Il n’existe pas grand-chose, en effet, qui ne puisse être localisé, si la question
vient à se poser. Mais il est remarquable que l’enfant la pose rarement dans
l’expérience présente, et c’est sans doute, comme on l’a dit plus haut, parce
35
qu’une indication de lieu est une affirmation d’existence et l’enfant de 6 ans ne
confond plus les situations verbales qui lui sont proposées avec des situations
réelles.
§
La diversité dans la répartition des rubriques suivant les phrases indique
que l’activité intellectuelle de l’enfant et son orientation vers telle ou telle
catégorie de questions sont fortement influencées par le contenu de chaque
phrase et par les représentations qu’elles suscitent. L’intérêt de ces
représentations est aussi de montrer le matériel dont il dispose pour préciser, pour
identifier, pour réaliser et pour imaginer les faits qui s’offrent ou qui sont
offerts à son esprit. Ici encore il peut y avoir éparpillement des représentations
ou forte condensation sur le même objet.
Dans Al : Les rues sont couvertes de neige, c’est la neige qui retient surtout
l’attention (31 fois).
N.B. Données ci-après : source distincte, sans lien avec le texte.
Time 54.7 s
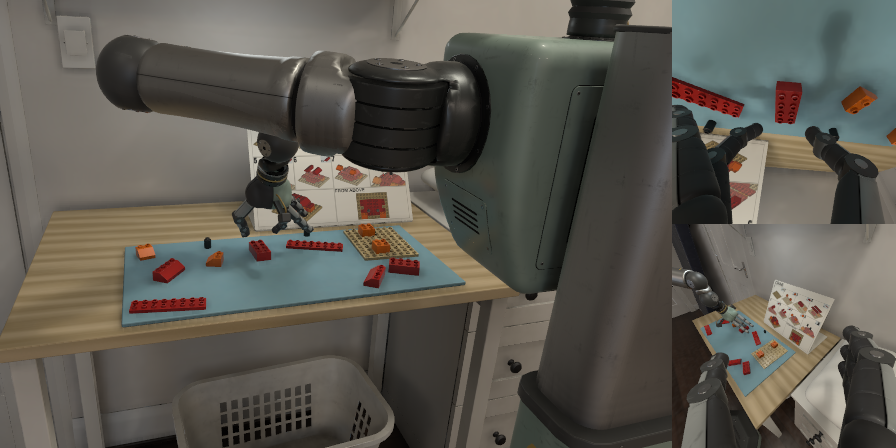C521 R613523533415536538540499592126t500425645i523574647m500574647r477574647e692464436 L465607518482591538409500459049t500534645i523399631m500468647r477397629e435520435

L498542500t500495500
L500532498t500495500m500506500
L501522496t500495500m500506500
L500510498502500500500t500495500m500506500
À elle se substitue ou s’ajoute le froid (23 fois), puis l’hiver
(4 fois), soit un total de 58 pour les intempéries. - Puis viennent les effets de la
neige sur la circulation (7 fois), sur les jeux (7 fois), sur l’équilibre des
promeneuses (6 fois), soit un total de 20. - À ces associations les plus
fréquentes s’en ajoutent d’autres : blanc-noir (9 fois) ; glace-eau-pluie (5 fois) ;
disparition de la neige (2 fois) ; localisation de la neige, dans l’air, dans le ciel (2
fois), sur les toits, sur la route, sur le trottoir (4 fois) ; considérations sur les
portes, les fenêtres (3 fois) ; nécessité des manteaux (2 fois) ; loups (1 fois),
cigale et fourmi (1 fois) ; Noël (2 fois).
A2 : Le chien et le chat se battent. - Ici les raisons morales l’emportent :
méchanceté (18), animosité (9), caractère enragé (7), colère (7),
mécontentement (4), compétition (4), provocation (3), dispute (2), soit 54 ; - puis viennent
les moyens de combat : ils se griffent (10), se mordent (6), soit 16 ; - puis les
effets de la lutte : ils se font mal (9), se blessent (1), se tuent (1), se font tomber
(1), soit 12 ; - c’est pour un os (4), pour sa soupe (1) ; - on les sépare (2), la lutte
est interrompue (1).
A3 : Il est parti se promener dans le bois : pour chasser, pour récolter des
marrons, des fleurs, des noisettes (12), pour s’amuser (8), pour se promener (5),
prendre l’air (2), soit 27 motifs ; - il fait beau (9), chaud (7), froid (2), soit 18
pour le temps, la température ; - il en a reçu l’ordre, la permission, la défense
(11) ; - il rencontre un loup (11), il se perd (3), il à peur (2), il monte sur un
arbre (3), soit 18 pour des incidents le plus souvent fâcheux.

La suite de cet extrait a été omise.